Schlemm’s canal cannulation cannot be completed in approximately 7.3–26% of cases because of anatomical anomalies of Schlemm’s canal, trabecular meshwork scars or other reasons, but this percentage tends to decrease with experience [34, 44,45,46]. The microcatheter may stick at the entrance of a large collector channel, resisting the surgeon’s attempts of advancement. In these cases it may be useful to slightly push over the distal tip of the catheter at the level of the limbus. If this is not useful, the catheter should be retracted, and the cannulation should be tried through the ostium opposite from Schlemm’s canal. Creation of a false path and penetration of the microcatheter into the anterior chamber are exceptional intraoperative complications, and their incidence decreased with the surgeon’s experience [41].

Descemet’s membrane detachment is a rare but potentially vision-threatening complication [47, 48]. Its frequency has been reported between 1.6% and 9.1% [44,45,46, 49]; however one case of bilateral Descemet’s membrane detachment has been reported [34]. Descemet’s membrane detachment happens when there is a strong adhesion between the inner and outer walls of Schlemm’s canal, exceeding the resistance of the junction between Descemet’s membrane and Schwalbe’s line. Forcing viscoelastic material in these cases may cause a Descemet’s membrane detachment. Descemet’s membrane detachment is usually limited in size (1–2 mm) and resolves spontaneously. Rarely, it may extend until the visual axis, requiring additional intervention [44, 50].

Postoperative Complications

Microhyphaema is the most common postoperative complication of CP and is generally observable the 1st day after surgery. It has been reported in 6.1–85.2% of cases [34, 45, 46, 51]. Bleeding is considered a positive prognostic factor as it is due to blood reflux from the collector channels, indicating a patent and functioning outflow pathway [51]. Hyphaema is generally mild and resolves spontaneously in a few days or weeks from surgery.

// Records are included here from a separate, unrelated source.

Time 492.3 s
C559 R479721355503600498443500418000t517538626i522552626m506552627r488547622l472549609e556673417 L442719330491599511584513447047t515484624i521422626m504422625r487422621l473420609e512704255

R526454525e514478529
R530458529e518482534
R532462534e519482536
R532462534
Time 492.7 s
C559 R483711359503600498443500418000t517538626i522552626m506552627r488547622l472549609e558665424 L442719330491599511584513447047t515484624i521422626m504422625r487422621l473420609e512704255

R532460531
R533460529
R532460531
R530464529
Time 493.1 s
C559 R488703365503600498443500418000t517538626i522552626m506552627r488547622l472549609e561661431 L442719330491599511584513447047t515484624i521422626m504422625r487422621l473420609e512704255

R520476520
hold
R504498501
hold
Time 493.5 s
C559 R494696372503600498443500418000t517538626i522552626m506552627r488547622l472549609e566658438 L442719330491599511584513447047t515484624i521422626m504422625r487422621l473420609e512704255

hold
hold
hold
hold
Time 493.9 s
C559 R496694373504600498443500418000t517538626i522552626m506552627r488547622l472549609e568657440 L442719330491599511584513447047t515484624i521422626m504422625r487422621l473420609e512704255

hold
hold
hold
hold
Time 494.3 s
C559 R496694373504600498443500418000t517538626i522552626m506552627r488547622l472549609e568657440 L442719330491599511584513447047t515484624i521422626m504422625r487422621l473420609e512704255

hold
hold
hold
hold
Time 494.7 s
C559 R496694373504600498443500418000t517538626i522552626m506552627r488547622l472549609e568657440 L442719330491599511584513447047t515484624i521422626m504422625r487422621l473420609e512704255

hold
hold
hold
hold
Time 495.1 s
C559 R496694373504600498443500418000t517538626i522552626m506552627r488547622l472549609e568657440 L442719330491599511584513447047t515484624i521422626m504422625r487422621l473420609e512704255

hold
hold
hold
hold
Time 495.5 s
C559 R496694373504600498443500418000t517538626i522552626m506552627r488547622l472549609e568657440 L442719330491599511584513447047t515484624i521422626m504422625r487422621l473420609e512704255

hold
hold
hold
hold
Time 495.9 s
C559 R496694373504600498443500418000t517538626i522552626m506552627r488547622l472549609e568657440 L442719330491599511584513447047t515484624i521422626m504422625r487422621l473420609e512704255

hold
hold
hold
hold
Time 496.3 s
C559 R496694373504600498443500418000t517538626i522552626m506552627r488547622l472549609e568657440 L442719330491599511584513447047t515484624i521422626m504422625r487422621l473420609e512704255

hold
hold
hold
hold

IOP spikes in the days immediately following surgery have been reported in up to 30% of cases [34, 41, 44,45,46, 49, 52,53,54]. IOP spikes are probably due to remnants of viscoelastic material in Schlemm’s canal, preventing AH outflow. IOP generally stabilizes 24–48 h after surgery, without the need for further intervention, when viscoelastic material has been completely reabsorbed. However, if IOP does not decrease spontaneously in 4–6 weeks, it is advisable to perform a Nd:YAG-laser goniopuncture.

Laser goniopuncture creates a full-thickness opening in the trabeculo-descemetic window, converting the procedure in a penetrating surgery. In published studies, goniopuncture has been performed in up to 22% of patients in the 1st year from surgery with good IOP control [32, 34, 44,45,46,47].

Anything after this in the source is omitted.